Previous studies used various physiological data to develop predictive models of OSA to compensate for the defects of PSG, including clinical information [7,8,9,10,11,12,13], electrocardiograms [14,15,16], electroencephalograms [17,18,19], and oxyhemoglobin saturation [20,21,22]. However, the acquisition of partial physiological information requires evaluation by professional physicians and specialized equipment. In this respect, it does not minimize the preliminary screening process. Therefore, information that can be self-reported by patients is the most readily available and more suitable for inclusion in predictive models. Many parameters that are associated with the occurrence and severity of OSA have been identified in previous studies. The most well-recognized parameters are gender, age, body mass index (BMI), waist circumference, neck circumference, unhealthy lifestyle habits, and symptoms suggestive of OSA [23,24,25,26]. However, there is currently a lack of methods that use these parameters to rapidly and robustly diagnose OSA and determine its severity.

Machine learning (ML), a type of artificial intelligence, has been widely used in medical data analysis in recent years [27]. ML can be employed to detect complex relationships between predictors and outcomes and to improve the accuracy of analysis through continuous online learning. Because of its high efficiency, low cost, and convenience, ML has become a popular method for disease risk prediction and preliminary screening [28], including sleep medicine [29, 30]. ML shows the potential to overcome the challenges in OSA diagnosis.
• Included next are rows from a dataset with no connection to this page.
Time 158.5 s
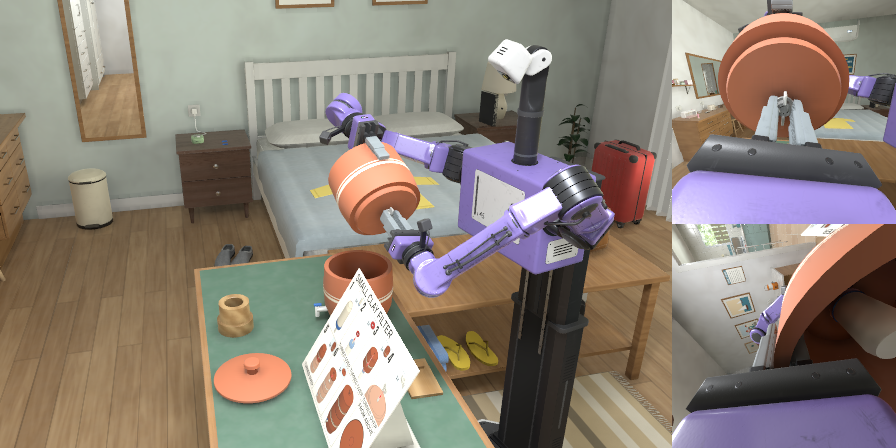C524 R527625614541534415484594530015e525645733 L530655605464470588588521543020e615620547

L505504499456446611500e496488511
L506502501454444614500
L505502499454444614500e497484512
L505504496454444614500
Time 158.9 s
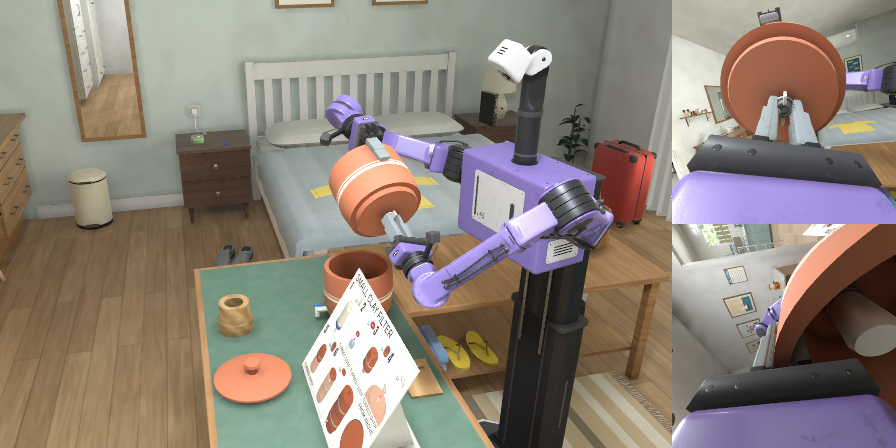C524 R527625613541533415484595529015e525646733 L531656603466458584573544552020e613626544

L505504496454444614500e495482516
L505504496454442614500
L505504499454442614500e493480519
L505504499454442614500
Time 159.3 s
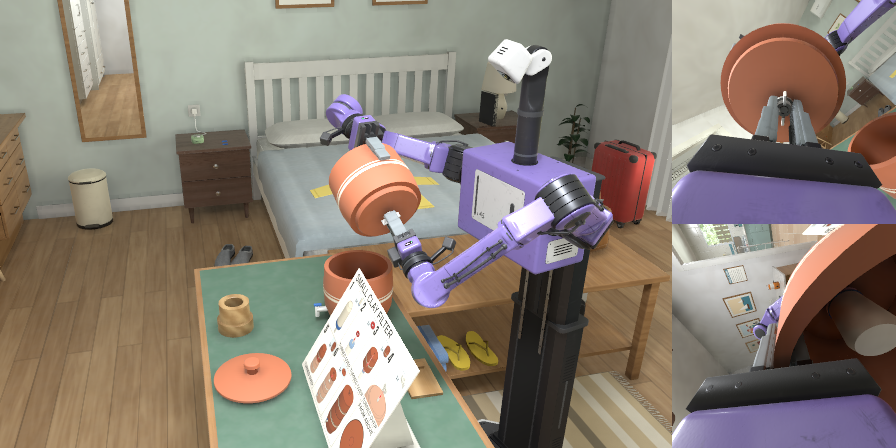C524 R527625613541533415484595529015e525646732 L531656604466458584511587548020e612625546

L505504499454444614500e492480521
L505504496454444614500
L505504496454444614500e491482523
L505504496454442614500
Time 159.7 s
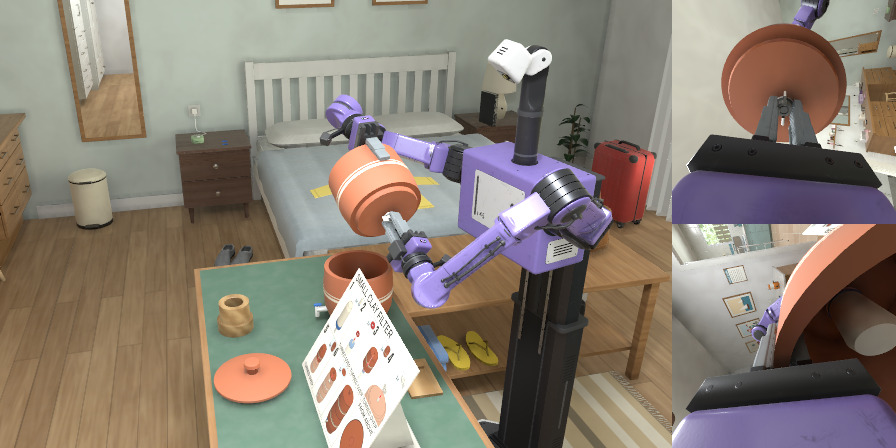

Therefore, in the present study, we propose an interpretable ML model for predicting the risk of severe OSA in adults and analyzing the risk factors. The determination of OSA severity is important in early screening in a clinical context. This model provides individual strategies for severe OSA patients and aids in timely diagnosis and treatment.

Methods

Study population

This was a retrospective study. All patients (n = 1656) presented at the Second Affiliated Hospital of Xi’an Jiaotong University, China, between 2018 and 2021. Inclusion criteria were as follows: (i) age > 18 years old; (ii) with symptoms suggestive of OSA and related complications such as snoring, breathing cessations during sleep, and hypertension; and (iii) willingness to undergo PSG. Subjects were excluded (i) if they had craniofacial abnormalities/disorders; (ii) if they had neuromuscular disorders; (iii) if they were diagnosed with central sleep apnea syndrome based on PSG; (iv) if they had previously received sleep treatment; or (v) in case of long-term usage of medications known to affect sleep. This study was approved by the Ethics Committee of the Second Affiliated Hospital of Xi’an Jiaotong University. All participants provided informed consent for data collection and analysis. All data were anonymized.
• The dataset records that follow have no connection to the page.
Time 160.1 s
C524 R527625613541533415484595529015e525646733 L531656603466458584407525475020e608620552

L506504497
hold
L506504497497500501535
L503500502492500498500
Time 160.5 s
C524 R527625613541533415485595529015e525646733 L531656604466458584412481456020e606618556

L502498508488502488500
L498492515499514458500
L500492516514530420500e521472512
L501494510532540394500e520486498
Data collection and feature selection

All subjects underwent PSG in a temperature-controlled and sound-attenuated room, supervised by the night-shift staff. Two experienced sleep physicians scored the PSG findings according to the American Academy of Sleep Medicine (AASM) criteria [31]. The apnea-hypopnea index (AHI) was defined as the total number of apneas and hypopneas per hour of sleep. OSA was defined as AHI ≥ 5 and severe OSA was defined as AHI ≥ 30.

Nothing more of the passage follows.